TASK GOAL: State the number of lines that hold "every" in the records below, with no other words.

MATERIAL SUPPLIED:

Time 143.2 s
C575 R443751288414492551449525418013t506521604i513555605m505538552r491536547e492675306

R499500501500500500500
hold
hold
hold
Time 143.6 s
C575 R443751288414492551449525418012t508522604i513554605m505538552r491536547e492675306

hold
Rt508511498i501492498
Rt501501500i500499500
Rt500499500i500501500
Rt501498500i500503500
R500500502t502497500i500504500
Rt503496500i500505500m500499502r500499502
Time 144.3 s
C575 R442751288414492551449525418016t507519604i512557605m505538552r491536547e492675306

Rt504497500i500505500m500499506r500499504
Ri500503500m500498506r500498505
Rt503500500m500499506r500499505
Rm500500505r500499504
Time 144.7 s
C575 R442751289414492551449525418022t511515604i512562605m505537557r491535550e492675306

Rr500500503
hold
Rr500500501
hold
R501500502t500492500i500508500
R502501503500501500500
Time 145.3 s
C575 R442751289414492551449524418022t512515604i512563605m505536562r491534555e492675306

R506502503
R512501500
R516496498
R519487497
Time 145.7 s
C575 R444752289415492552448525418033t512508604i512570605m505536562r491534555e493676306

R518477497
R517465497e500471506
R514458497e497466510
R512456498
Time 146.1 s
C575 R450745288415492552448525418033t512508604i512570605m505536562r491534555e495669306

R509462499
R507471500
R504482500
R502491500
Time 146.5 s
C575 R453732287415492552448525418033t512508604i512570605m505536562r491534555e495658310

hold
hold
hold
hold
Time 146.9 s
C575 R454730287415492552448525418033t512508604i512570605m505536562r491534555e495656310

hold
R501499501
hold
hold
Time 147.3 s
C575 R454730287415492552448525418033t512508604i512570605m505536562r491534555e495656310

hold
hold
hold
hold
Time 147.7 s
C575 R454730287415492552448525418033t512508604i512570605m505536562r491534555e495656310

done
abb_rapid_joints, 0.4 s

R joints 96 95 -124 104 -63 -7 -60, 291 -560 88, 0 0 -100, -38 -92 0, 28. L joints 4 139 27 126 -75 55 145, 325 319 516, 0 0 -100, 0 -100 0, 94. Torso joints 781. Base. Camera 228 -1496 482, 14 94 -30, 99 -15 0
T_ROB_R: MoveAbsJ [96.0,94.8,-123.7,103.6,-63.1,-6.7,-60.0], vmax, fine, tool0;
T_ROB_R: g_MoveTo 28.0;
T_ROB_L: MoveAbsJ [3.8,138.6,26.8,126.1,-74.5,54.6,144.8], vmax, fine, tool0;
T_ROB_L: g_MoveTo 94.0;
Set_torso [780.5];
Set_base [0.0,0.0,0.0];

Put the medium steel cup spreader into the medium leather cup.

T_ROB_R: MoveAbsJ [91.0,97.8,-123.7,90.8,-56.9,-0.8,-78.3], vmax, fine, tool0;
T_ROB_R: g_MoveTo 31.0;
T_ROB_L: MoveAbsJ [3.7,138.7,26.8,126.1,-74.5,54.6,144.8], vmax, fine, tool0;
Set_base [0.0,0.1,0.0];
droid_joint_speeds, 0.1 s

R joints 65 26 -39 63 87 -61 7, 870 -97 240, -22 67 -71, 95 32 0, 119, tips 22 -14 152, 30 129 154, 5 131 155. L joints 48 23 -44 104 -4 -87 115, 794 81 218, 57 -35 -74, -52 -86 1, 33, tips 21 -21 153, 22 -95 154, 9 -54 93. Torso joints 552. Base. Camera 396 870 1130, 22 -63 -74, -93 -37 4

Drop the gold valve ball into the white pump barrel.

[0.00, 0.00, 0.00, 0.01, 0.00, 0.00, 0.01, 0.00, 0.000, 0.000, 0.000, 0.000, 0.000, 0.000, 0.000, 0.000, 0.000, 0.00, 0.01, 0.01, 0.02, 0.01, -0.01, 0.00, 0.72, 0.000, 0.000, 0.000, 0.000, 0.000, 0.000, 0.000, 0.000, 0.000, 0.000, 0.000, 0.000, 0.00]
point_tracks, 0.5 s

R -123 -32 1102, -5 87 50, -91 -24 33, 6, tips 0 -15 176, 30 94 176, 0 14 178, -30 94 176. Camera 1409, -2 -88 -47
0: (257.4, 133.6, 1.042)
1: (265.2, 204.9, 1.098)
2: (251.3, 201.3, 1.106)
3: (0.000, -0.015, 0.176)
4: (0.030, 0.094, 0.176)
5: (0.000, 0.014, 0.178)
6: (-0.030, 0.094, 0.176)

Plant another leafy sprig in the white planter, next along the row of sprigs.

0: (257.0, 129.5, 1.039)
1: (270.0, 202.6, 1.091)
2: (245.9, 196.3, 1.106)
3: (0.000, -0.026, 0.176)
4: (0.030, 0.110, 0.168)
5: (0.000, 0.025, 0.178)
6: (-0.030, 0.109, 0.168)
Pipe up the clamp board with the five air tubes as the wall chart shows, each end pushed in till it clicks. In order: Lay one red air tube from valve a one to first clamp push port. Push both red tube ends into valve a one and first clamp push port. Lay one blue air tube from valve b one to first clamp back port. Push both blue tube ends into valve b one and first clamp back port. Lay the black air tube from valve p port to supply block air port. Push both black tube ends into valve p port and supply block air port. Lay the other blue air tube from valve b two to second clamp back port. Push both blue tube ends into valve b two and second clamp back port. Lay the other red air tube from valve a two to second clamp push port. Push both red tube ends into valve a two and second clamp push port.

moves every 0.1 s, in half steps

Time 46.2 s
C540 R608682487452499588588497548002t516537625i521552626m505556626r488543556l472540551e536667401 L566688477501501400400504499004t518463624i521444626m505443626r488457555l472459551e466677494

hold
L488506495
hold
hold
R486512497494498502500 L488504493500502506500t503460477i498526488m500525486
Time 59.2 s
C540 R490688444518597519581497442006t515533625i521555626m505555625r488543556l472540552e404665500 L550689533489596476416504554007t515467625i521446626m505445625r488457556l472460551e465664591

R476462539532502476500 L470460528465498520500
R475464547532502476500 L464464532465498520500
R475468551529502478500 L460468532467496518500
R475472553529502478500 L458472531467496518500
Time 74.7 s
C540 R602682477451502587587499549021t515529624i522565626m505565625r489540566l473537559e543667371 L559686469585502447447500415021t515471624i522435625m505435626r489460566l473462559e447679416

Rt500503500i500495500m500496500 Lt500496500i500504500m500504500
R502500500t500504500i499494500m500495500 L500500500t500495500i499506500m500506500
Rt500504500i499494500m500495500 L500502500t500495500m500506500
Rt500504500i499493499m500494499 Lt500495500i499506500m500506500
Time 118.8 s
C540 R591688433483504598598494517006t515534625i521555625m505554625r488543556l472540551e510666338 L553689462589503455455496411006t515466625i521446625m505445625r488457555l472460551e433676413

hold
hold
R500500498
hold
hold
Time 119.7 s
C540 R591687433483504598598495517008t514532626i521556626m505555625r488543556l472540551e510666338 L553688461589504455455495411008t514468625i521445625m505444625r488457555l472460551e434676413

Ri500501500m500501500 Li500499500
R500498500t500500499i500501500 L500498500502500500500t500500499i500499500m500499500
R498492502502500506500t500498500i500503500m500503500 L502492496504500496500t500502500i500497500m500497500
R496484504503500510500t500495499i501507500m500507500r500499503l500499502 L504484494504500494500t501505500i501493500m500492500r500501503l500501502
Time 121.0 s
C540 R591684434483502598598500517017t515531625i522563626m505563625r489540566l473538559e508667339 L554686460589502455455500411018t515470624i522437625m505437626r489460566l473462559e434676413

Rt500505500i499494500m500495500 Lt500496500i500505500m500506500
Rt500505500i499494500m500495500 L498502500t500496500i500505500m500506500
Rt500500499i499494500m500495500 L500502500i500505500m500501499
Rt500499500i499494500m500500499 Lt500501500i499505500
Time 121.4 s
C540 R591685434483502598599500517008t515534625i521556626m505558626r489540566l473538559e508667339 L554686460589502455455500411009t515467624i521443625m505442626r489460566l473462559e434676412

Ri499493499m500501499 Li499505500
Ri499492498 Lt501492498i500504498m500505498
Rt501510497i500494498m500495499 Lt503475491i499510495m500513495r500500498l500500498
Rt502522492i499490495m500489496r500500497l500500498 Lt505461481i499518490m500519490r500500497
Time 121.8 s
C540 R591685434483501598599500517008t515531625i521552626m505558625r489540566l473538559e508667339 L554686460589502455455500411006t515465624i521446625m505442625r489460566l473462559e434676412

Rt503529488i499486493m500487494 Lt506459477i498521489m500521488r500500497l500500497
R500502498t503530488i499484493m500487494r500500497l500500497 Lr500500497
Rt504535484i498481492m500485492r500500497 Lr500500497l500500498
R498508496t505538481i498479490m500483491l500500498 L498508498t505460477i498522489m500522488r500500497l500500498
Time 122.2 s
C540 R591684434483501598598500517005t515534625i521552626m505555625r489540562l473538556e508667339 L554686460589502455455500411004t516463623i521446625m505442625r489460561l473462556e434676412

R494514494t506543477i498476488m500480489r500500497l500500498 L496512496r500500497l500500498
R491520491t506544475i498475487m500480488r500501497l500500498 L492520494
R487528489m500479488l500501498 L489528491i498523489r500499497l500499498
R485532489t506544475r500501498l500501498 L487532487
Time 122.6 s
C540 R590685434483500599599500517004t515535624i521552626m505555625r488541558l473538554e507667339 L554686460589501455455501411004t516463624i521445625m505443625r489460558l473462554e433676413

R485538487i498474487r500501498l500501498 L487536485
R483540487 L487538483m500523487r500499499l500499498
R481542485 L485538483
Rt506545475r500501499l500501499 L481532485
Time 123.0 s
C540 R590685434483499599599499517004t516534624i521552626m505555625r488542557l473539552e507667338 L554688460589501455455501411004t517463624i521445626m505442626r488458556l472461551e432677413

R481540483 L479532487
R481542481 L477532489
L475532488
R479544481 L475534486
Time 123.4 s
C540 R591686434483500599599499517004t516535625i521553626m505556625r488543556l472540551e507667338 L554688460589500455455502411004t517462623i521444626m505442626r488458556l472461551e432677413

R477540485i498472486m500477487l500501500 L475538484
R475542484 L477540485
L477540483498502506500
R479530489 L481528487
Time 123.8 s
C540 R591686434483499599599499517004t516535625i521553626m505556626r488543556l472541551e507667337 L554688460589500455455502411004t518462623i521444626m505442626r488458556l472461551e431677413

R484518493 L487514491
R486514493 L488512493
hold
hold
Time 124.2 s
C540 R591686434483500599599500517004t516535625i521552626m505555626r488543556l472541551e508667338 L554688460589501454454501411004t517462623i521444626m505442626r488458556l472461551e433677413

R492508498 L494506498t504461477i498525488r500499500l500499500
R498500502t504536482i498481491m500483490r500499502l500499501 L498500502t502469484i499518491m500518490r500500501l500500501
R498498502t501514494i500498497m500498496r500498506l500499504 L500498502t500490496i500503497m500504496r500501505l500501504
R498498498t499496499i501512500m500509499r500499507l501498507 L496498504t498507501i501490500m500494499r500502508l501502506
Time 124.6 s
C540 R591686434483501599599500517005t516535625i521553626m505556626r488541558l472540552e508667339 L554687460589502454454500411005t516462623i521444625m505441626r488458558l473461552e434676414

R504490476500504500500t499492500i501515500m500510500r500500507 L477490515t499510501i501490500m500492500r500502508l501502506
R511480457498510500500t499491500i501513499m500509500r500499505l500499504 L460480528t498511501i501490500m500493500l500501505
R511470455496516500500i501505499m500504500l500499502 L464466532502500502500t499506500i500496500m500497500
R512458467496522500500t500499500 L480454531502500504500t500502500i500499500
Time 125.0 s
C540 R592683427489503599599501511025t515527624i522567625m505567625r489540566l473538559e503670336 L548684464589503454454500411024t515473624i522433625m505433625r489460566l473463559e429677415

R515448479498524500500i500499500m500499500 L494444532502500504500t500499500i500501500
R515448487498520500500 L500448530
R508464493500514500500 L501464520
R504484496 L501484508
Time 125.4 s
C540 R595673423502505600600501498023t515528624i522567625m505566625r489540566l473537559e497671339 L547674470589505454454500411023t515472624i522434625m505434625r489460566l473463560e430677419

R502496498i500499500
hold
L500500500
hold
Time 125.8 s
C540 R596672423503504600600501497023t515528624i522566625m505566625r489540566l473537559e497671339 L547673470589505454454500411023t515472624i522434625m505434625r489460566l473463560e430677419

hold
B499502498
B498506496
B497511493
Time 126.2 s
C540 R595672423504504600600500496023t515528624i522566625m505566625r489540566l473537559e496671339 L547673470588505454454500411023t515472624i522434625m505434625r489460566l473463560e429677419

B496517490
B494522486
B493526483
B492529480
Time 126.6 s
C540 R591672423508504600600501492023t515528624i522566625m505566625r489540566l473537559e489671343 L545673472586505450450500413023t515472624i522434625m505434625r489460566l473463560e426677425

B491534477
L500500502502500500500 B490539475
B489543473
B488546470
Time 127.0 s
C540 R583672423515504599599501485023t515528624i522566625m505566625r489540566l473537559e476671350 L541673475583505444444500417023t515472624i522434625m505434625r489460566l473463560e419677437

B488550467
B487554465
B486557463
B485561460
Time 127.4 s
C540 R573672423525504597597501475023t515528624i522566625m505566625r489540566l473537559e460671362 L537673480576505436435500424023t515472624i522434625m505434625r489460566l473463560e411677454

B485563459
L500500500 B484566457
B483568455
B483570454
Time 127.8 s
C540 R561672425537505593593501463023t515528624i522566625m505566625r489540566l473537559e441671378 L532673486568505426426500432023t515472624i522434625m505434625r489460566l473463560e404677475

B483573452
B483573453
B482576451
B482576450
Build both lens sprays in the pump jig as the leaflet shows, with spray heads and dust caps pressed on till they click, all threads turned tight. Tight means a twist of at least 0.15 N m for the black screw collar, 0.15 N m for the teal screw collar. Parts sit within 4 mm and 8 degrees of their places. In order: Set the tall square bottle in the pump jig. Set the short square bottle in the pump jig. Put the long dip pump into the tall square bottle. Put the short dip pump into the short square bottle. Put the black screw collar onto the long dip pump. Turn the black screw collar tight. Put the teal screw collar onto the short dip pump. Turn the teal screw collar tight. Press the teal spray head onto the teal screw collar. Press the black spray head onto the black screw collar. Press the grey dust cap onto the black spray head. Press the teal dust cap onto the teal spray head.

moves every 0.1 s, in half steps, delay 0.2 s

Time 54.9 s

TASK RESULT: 2